Overall, the findings of this study reinforce the concept that psychological and comfort-oriented perioperative interventions may positively influence both psychological well-being and physical recovery. Although such integrative strategies are increasingly recognized in perioperative medicine, evidence in obstetric populations—especially among women with preeclampsia—remains relatively limited. Therefore, prospective, multicenter, randomized controlled trials are warranted to further validate these findings and explore long-term outcomes.
Conclusions
In conclusion, the combined application of mindfulness meditation and eCASH-based nursing in the perioperative management of cesarean section for patients with preeclampsia was associated with faster gastrointestinal recovery, earlier lactation initiation, improved pain control, better emotional status, enhanced self-management ability, lower complication prevalence, and higher patient satisfaction.

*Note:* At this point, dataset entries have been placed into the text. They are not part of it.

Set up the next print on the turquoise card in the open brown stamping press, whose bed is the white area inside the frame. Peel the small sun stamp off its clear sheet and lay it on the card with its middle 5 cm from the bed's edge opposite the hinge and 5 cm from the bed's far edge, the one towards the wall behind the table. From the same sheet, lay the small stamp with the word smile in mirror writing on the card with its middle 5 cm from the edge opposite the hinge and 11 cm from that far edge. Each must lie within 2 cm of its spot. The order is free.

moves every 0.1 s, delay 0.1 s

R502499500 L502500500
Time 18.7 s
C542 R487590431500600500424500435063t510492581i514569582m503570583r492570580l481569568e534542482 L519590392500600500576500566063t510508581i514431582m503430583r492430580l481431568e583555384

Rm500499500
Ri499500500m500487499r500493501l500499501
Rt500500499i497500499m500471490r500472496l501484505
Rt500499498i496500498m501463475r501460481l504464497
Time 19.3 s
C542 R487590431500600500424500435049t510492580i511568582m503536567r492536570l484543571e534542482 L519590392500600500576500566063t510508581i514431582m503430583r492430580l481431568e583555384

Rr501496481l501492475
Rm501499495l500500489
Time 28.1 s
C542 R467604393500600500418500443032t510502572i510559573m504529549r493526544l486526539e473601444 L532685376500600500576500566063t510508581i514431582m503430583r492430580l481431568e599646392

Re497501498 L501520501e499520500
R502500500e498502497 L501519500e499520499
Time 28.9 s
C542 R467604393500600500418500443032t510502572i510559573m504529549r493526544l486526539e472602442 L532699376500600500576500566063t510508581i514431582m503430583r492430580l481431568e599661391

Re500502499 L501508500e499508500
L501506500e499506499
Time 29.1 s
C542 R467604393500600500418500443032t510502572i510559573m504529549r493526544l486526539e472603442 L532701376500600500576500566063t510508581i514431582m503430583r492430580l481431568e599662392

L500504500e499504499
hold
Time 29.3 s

Given the retrospective observational design and modest sample size, these findings should be interpreted as exploratory and hypothesis-generating rather than definitive evidence of causality. Further prospective and randomized studies are needed to confirm the clinical effectiveness and broader applicability of this integrative nursing approach.
Funding
Soft Project of Wuxi Association for Science and Technology (KX-24-C158).
Disclosure
The authors report no conflicts of interest in this work.